Y así es que María Pagés se adueñó del escenario el lunes por la noche de una manera irresistible. El programa identificaba la función como un "Autorretrato" y entraba en detalles inverosímiles. Felizmente, lo que vimos fue un espectáculo flamenco arquetipo donde la estrella (y la Pagés lo es, indiscutiblemente) da rienda suelta a su arte para sus músicos, cantantes, bailarines y para nosotros. Las fuerzas que le arroparon respondían con ganas a su presencia; había un mínimo de diseño (una vez más, es de agradecer), y Pagés, cuando se enciende, es absolutamente tremenda.
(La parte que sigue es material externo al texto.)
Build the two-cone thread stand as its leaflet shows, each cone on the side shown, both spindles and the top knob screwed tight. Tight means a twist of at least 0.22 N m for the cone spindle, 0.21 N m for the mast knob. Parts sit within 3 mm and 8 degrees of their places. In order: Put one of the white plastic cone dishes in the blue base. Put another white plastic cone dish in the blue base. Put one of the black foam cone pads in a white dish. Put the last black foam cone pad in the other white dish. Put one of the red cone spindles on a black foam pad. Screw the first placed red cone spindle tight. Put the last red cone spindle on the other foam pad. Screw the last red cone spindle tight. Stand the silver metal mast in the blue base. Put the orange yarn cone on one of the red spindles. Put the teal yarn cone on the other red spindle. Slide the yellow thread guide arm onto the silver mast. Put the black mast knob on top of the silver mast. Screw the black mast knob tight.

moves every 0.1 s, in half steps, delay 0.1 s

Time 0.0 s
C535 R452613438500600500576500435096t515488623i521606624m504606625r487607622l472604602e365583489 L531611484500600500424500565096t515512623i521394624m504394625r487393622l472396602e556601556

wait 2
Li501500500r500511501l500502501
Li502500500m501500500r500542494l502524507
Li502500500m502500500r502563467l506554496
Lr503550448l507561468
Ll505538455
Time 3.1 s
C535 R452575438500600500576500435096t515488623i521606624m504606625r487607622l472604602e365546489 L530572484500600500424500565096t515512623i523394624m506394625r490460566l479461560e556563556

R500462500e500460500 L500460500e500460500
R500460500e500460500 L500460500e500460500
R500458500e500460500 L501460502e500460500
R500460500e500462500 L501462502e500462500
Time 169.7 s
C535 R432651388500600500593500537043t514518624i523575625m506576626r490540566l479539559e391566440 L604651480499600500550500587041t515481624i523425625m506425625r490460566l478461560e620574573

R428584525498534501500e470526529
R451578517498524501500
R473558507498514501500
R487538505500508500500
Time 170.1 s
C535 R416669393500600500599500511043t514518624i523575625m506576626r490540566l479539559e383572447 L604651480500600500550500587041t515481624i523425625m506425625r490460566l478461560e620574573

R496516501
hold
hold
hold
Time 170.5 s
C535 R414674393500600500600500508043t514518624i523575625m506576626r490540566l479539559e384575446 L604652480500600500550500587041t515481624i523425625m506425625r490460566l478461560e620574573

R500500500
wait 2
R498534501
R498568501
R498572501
Ella tiene una presencia imponente con sus brazos serpenteantes, surge la danza através de los fuertes contornos de su torso. Tiene un vestuario bellísimo. Y también tiene, cuando deja de lado las penas del flamenco y su programado desazón, un delicioso sentido de humor. Cuando se deja atrapar por el baile, como finalmente siempre ocurre con una divinidad del flamenco, se deja llevar por una fuerza irresistible que le empuja siempre hacia delante, hasta llegar a tocar nuestras almas. Y ella sabe hacer hablar a las castañuelas. Los hombres de su compañía son alegres y Pagés es gloriosa, la encarnación de una tormenta, envuelta en el torbellino de un inmenso mantón.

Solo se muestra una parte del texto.